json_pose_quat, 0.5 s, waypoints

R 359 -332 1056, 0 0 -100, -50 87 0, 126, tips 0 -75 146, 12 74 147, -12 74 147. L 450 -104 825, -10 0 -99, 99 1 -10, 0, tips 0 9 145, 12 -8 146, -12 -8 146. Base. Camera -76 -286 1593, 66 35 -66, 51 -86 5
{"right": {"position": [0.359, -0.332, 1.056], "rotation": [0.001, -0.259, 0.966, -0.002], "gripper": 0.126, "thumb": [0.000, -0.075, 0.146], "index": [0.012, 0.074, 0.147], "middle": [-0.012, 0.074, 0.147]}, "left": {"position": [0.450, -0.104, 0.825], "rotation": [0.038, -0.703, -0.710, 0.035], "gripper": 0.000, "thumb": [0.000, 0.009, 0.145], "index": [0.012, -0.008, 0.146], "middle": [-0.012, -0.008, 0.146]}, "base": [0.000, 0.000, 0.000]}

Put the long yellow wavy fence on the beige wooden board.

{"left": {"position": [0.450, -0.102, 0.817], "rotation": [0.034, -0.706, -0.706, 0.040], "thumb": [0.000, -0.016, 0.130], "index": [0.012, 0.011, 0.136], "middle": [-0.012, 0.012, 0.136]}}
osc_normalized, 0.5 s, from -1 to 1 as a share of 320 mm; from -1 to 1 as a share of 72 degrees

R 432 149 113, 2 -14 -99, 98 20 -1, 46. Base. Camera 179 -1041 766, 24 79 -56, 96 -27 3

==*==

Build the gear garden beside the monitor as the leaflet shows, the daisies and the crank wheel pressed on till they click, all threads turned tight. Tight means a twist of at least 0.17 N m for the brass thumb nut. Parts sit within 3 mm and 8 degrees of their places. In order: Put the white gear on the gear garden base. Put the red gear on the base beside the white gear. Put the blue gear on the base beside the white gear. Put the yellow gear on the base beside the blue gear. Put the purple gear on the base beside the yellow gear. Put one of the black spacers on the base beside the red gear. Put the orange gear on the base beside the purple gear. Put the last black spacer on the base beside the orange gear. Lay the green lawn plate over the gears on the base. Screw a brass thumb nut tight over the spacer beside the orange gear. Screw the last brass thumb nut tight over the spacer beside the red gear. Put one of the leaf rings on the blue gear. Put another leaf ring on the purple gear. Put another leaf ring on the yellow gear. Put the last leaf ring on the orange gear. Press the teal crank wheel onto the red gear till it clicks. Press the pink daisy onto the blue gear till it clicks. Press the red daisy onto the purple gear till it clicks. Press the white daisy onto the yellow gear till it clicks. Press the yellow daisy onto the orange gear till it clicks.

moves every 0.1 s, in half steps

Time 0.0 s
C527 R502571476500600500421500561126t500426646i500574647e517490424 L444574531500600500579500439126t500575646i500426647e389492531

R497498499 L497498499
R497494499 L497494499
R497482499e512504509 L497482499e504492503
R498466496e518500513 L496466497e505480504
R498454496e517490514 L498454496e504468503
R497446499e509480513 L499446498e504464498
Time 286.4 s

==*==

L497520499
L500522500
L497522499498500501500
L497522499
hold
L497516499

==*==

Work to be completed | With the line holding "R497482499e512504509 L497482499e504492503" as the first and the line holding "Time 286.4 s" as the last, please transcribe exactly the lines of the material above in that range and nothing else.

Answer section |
R497482499e512504509 L497482499e504492503
R498466496e518500513 L496466497e505480504
R498454496e517490514 L498454496e504468503
R497446499e509480513 L499446498e504464498
Time 286.4 s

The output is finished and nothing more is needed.